Let $A$ a matrix $n\times n$ over $\mathbb R$. I'm trying to prove that $A$ is invertible $\iff\det A\neq 0$.
If $A$ is invertible, there is $B$ s.t. $AB=I$, and thus $$\det(A)\det(B)=\det(AB)=\det(I)=1,$$
and thus $\det A\neq 0$.
I have problem to prove the converse. Let $A$ s.t. $\det(A)\neq 0$. I would like to say that $$\det(A)\det(A)^{-1}=1.$$
I know that if $A^{-1}$ exist then $\det(A)^{-1}=\det(A^{-1})$, but since I have to prove that $A^{-1}$ exist, I can't use this formula… so how can I conclude ?
Best Answer
To continue the proof using your approach:
Use the definition of $\det( )$ as the unique alternating multilinear function acting on columns of the matrix such that $\det(I) = 1$ (as opposed to the definition that gives an algebraic expression for $\det()$ in terms of permuations).
$\det(A) \ne 0 \implies $ columns of $A$ are linearly independent $ \implies A$ is full rank.
To get the first arrow, you can do proof by contradiction.
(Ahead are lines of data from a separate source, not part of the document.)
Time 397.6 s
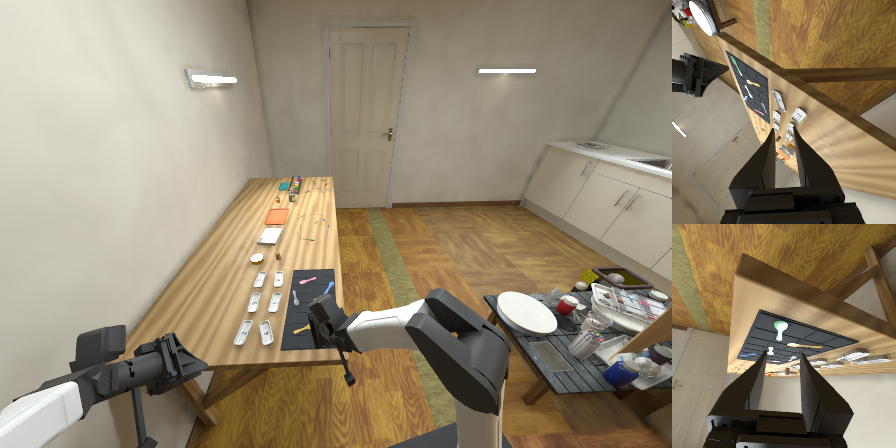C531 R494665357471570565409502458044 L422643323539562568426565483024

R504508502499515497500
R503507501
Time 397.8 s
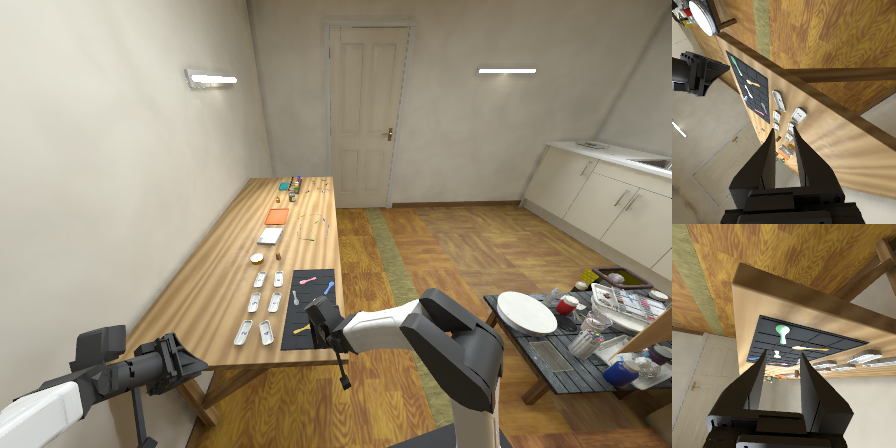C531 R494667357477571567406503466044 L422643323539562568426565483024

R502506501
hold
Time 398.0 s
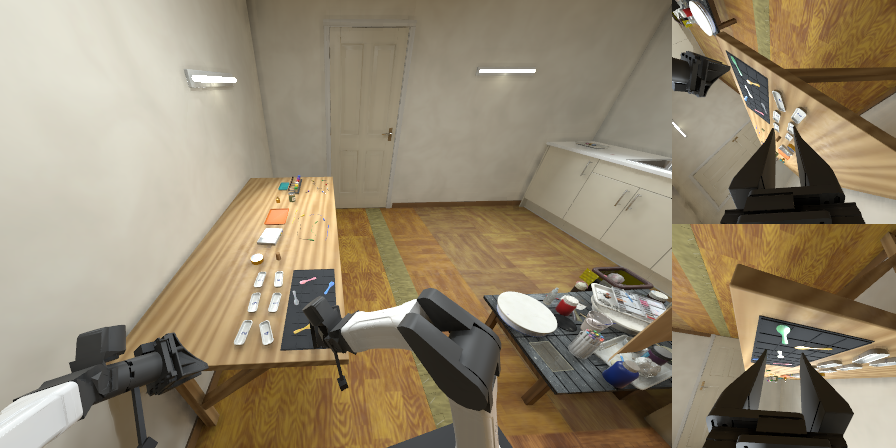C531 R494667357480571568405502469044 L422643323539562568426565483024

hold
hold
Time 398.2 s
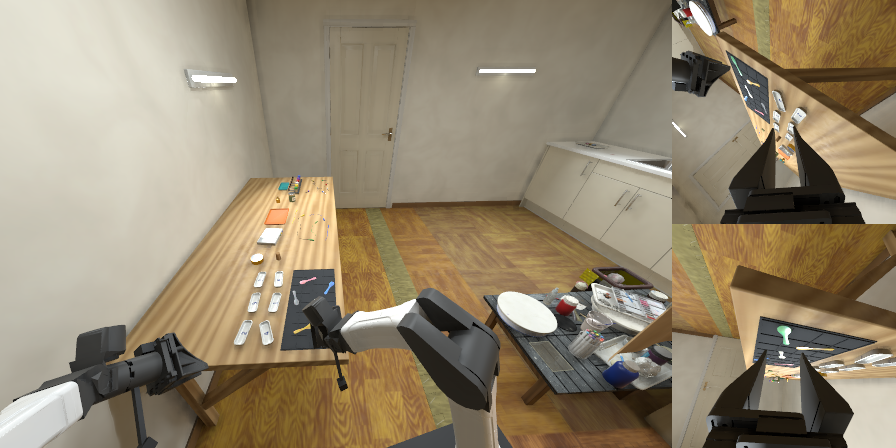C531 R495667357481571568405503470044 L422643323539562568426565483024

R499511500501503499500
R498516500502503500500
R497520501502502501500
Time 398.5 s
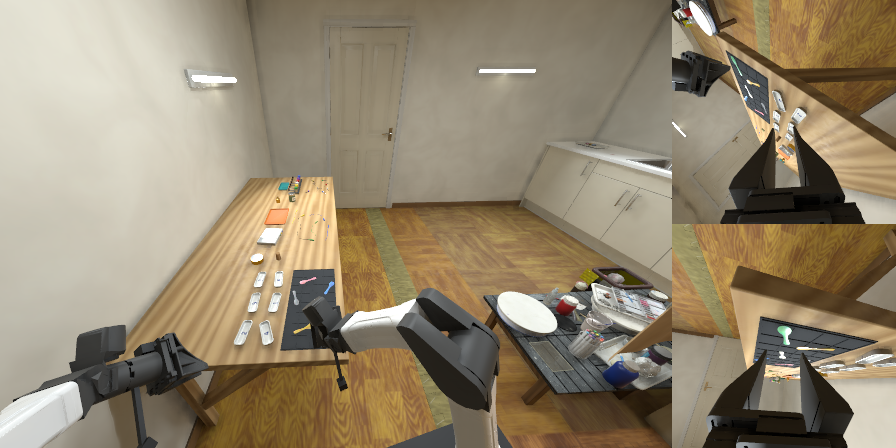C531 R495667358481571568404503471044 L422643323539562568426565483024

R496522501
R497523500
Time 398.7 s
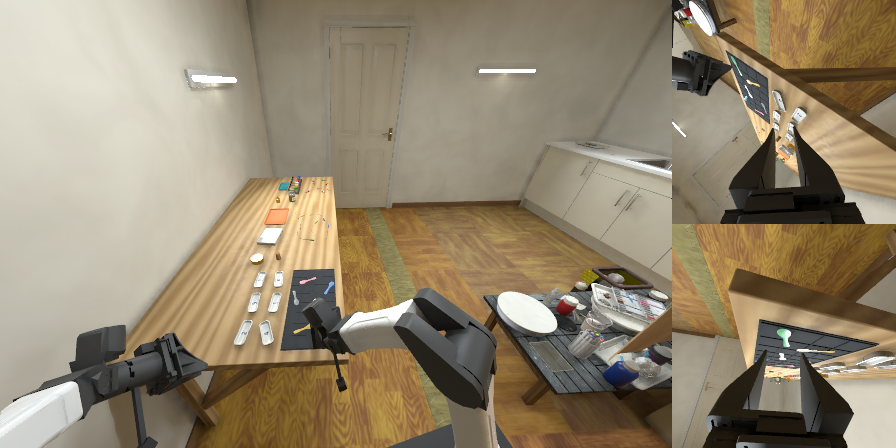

So assume the columns of $A$ are dependent and $A_1 = \sum_{i=2}^n c_iA_i$ for some $c_i$. Then $\det(A_1, …, A_n) = \det(A_1 - \sum_{i=2}^n c_iA_i, A_2 + c_2A_2, …, A_n + c_nA_n) = \det(0, A_2 + c_2A_2, …, A_n + c_nA_n) = 0$.
This is the contradiction.
To get the second arrow, it's just the definition of rank.
So $A$ is surjective. By rank-nullity theorem, it is also injective. Therefore it is bijective, proving the existence of $A^{-1}$ as a function. Then it is a small step to prove that $A^{-1}$ linear and then you can complete the proof.